Sighing happily at the memory of it I squatted in the darker shadows under the pine tree which marked the southern boundary of the block of land, appreciating the pre-dawn stirrings of bird life as piss poured out in a hot, fast odiferous stream. It was light enough to see the darker patch on the ground as I stood up awkwardly wiping myself with my hand; but not so light that we should be preparing for another day of lust or labour just yet. If I was quiet I might just be able to squeeze back into the hatchback and sleep for another hour before I needed to make a definitive move. I poured a small amount of water from the plastic jerry can onto my cupped hand a couple of times, using it to bathe away the traces of fluid from my cunt.

Drying myself with a handtowel, I slipped off the gumboots and clambered cautiously back into our car. Ryan was still asleep and I snuggled in behind him while trying to avoid touching him with my cool hands and feet. He stirred slightly as my chilled face nuzzled into his back but I lay still, nose and forehead resting against him, inhaling the smell of him and loving his heat. After a while, satisfied that I was warm enough, I cautious draped my arm over his side, bringing my hand to rest on his lightly furred lower belly,  bending my knees in behind his, allowing my springy mound to rest against his buttocks. Satisfied, lids closed, I tried to match my breathing with his, tried to will my active mind to settle back into the rhythms of sleep.
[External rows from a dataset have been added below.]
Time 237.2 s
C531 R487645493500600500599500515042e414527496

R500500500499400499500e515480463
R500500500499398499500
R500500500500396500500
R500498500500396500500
It had been a perfect Xmas so far, although “break” is not a word that could be applied. We’d managed to get quite a lot of work done, but we’d taken time to stop and enjoy the beauty which surrounded us. Yesterday we’d walked for a couple of kilometers downstream, observing the riparian environment which unfolded before us, before striking out across thistle and briar studded paddocks seeking an alternative route back. The weather had been kind, not raining or windy and not so hot that it made walking exhausting and dangerous – we were after all in the realm of the tiger snake. Sheep scattered before us as we crested the hill looking down on the rutted track on which we had ventured earlier.
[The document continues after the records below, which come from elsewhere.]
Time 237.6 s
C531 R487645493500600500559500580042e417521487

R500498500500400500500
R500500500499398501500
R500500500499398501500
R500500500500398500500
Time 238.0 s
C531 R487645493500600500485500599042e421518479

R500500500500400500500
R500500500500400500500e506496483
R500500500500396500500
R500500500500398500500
We’d exchanged presents over an alfresco lunch of smoked chicken, potato salad and tomatoes scrounged from our small but flourishing garden: A painted leather chess board I had laboured over when he was studying. A beautifully etched polished metal mirror he had copied from a text on Middle Eastern metalwork, teaching himself the process as he worked. They were beautiful gifts made with love and awareness of each others tastes and interests. As we sat on the wooden stumps which formed our makeshift dining area kisses of appreciation rapidly turned to touching, fondling and various states of undress. It was a natural progression to kneel in the grass before Ryan, t-shirt on the ground behind me, unfettered breasts caressing his cock as we rubbed against each other. Dessert, in the form of the last remnants of the Xmas cake was forgotten.

Ryan’s hands strained across my jaw, my neck, my shoulders, eventually tweaking, rubbing and milking my aroused nipples, cupping and kneading the fat swell of my free swinging tits in his long fingers. With each sweep of my tongue, my breasts pulled against his touch and soon I too was vocalizing pleasure. But this was a familiar game and determined not to be distracted, I began to slide my mouth wetly over his shaft, gripping his scrotum firmly, feeling him harden even further at the pressure, feeling him begin to gather himself.
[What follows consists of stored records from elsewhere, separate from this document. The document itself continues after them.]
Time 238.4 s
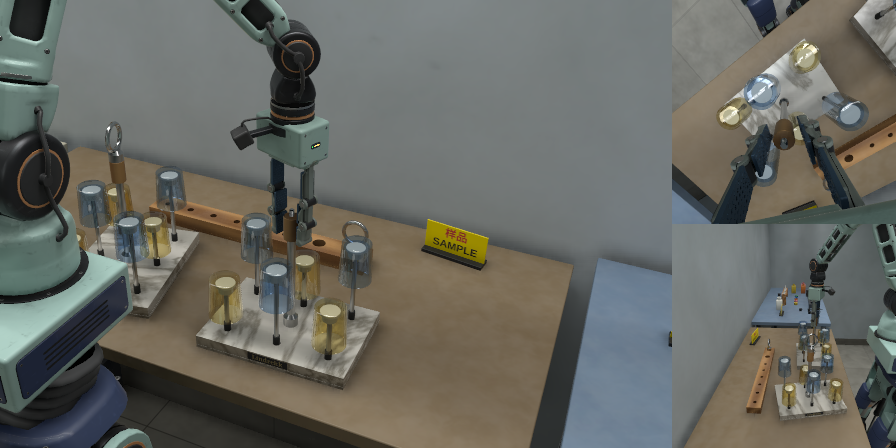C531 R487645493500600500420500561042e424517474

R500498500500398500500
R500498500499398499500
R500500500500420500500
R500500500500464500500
He began to push against me, his fingers tangling in my hair, cock plunging into my mouth.

Abruptly I pulled back, refusing to let him take the lead, making him follow my rhythm.

Making him wait.

He felt the ripple of my amusement, laughter humming through my mouth into his shaft.

“You fucking tease!”

My mouth hummed again, and I licked and suckled firmly, working my tongue, jaw and cheeks, sucking on his eager candy cane.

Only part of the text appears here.